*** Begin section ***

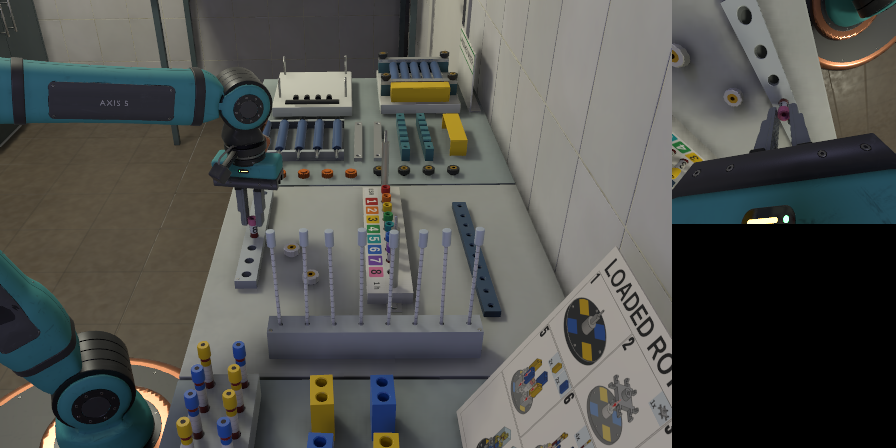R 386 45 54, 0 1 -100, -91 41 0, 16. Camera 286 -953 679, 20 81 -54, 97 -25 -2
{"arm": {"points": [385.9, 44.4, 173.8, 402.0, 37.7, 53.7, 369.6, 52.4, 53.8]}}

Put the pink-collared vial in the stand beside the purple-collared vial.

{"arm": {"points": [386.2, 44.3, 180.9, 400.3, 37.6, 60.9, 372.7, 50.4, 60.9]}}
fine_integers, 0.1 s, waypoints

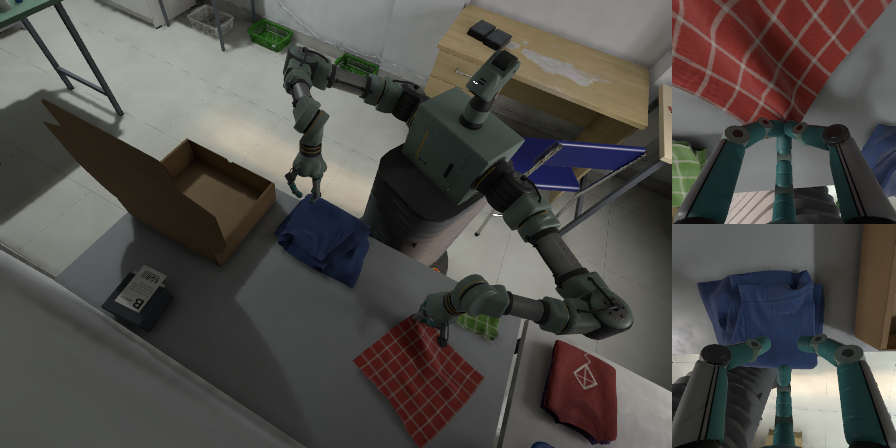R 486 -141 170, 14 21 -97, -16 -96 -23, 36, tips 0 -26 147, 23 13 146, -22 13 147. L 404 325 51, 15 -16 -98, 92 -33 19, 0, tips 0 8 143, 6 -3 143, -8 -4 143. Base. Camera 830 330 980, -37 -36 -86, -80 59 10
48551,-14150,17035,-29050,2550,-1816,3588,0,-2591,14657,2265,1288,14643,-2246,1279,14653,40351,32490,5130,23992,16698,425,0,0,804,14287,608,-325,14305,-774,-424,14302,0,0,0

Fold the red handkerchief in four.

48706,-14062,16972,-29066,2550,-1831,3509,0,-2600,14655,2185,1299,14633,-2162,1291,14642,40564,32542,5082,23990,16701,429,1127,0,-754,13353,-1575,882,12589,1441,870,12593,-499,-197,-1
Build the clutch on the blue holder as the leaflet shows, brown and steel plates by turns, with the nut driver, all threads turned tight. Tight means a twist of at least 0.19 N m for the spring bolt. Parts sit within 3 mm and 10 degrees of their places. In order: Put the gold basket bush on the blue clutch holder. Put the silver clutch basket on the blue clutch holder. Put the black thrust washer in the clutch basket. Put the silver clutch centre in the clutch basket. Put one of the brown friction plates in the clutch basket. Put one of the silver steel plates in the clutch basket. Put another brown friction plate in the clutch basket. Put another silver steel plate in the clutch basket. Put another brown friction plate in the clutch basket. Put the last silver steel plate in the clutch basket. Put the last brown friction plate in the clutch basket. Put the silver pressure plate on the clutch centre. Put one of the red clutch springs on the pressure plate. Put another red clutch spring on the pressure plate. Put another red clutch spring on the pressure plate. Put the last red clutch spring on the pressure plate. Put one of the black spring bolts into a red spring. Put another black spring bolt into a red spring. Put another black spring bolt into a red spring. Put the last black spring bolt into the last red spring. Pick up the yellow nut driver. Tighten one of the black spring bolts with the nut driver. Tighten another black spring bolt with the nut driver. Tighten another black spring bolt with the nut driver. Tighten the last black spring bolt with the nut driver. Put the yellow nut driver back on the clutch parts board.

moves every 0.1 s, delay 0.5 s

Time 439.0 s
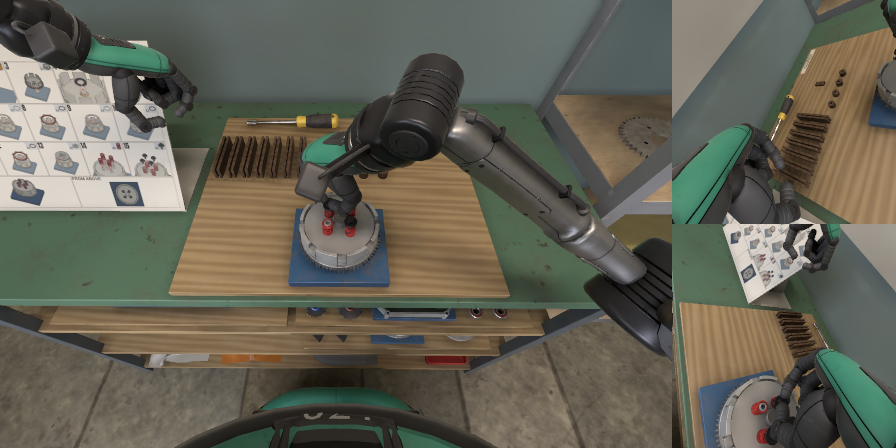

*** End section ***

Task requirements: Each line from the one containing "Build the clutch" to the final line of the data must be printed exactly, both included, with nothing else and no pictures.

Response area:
Build the clutch on the blue holder as the leaflet shows, brown and steel plates by turns, with the nut driver, all threads turned tight. Tight means a twist of at least 0.19 N m for the spring bolt. Parts sit within 3 mm and 10 degrees of their places. In order: Put the gold basket bush on the blue clutch holder. Put the silver clutch basket on the blue clutch holder. Put the black thrust washer in the clutch basket. Put the silver clutch centre in the clutch basket. Put one of the brown friction plates in the clutch basket. Put one of the silver steel plates in the clutch basket. Put another brown friction plate in the clutch basket. Put another silver steel plate in the clutch basket. Put another brown friction plate in the clutch basket. Put the last silver steel plate in the clutch basket. Put the last brown friction plate in the clutch basket. Put the silver pressure plate on the clutch centre. Put one of the red clutch springs on the pressure plate. Put another red clutch spring on the pressure plate. Put another red clutch spring on the pressure plate. Put the last red clutch spring on the pressure plate. Put one of the black spring bolts into a red spring. Put another black spring bolt into a red spring. Put another black spring bolt into a red spring. Put the last black spring bolt into the last red spring. Pick up the yellow nut driver. Tighten one of the black spring bolts with the nut driver. Tighten another black spring bolt with the nut driver. Tighten another black spring bolt with the nut driver. Tighten the last black spring bolt with the nut driver. Put the yellow nut driver back on the clutch parts board.

moves every 0.1 s, delay 0.5 s

Time 439.0 s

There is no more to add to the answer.